Doubt your knowledge but never you journey:You have to take into consideration, especially in the first stages of your journey, that you don’t have all the answers, and you don’t know it all.Don’t worry, it’s totally fine! but when you aware of that, you are aware of everything you need to improve in yourself to become a better professional. You will never get better if you think you already have all the answers.
YouTube YouTube YouTube:YouTube! the holly grail. By far YouTube is the number one source of knowledge when you know what to look for and how to separate the ones who actually try to bring value and the influencers. Once you do that you can have so many great mentors and channels that can teach you a lot about cybersecurity of any kind.
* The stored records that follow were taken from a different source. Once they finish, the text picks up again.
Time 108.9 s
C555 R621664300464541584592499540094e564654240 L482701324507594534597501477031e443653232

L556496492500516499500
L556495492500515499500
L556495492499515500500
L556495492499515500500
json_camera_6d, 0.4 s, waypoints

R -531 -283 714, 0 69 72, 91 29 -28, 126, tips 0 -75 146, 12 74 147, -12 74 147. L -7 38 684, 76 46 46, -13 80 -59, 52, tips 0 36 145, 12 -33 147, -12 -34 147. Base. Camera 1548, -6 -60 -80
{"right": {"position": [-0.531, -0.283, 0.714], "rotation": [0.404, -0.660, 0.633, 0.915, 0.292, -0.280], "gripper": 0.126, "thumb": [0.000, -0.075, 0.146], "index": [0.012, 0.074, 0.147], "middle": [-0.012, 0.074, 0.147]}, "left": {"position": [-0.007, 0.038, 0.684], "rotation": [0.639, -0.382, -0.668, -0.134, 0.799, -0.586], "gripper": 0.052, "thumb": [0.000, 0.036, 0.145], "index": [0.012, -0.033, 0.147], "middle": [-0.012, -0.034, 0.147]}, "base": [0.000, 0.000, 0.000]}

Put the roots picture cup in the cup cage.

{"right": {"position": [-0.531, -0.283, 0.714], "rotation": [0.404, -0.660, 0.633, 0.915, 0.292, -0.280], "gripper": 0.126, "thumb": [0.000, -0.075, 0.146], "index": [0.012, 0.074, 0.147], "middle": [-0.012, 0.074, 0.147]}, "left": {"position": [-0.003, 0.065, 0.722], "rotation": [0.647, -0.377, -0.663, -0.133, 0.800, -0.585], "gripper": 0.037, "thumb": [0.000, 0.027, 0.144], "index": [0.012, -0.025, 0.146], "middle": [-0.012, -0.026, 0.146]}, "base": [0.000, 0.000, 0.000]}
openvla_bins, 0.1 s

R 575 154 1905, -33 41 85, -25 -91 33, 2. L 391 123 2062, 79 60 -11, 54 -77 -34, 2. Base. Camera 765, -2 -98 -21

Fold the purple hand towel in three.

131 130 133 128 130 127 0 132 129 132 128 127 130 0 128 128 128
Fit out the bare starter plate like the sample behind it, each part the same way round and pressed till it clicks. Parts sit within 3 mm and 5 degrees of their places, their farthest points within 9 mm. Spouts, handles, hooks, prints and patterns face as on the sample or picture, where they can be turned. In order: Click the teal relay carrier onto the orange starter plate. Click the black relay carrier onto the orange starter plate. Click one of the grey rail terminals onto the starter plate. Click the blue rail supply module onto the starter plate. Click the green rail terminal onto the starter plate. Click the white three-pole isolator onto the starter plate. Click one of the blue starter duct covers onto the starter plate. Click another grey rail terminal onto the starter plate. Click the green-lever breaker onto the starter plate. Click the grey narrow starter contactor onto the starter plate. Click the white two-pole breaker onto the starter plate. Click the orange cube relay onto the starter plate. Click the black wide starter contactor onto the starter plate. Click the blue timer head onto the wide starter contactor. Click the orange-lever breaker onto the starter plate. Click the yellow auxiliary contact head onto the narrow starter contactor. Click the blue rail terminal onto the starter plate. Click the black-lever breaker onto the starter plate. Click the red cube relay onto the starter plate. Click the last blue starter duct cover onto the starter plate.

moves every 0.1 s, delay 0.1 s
I wrote a blog about several YouTube channels you can follow, feel free read it.
Coding:Yeah, this one is inevitable, you got to know coding, and not just Python, i mean it will be a great start, but at some point things like C, and C++, even assembly at some point.
SysInternals:It depends which type of role you are at, but at some point i believe that you will have to know better what is sysinternals, basically how everything works. it can be tough at the beginning but these extra miles are the ones who differ you from a good professional to a great professional.

Conclusions

Like many other positions in the cyber security realm, the blue teamer’s road are also dark and full of terrors, and i know it seems overwhelming, especially if you are a beginner, but consistency is the name of the game here, start small, improve constantly bit by bit and after only one year you will be amazed at what you have accomplished.

I truly believe that cybersecurity is one of the most interesting and fun fields out there. It takes some effort, like all great things.

I hope i helped you understand better what is Blue Team and their positions. Have fun and good luck!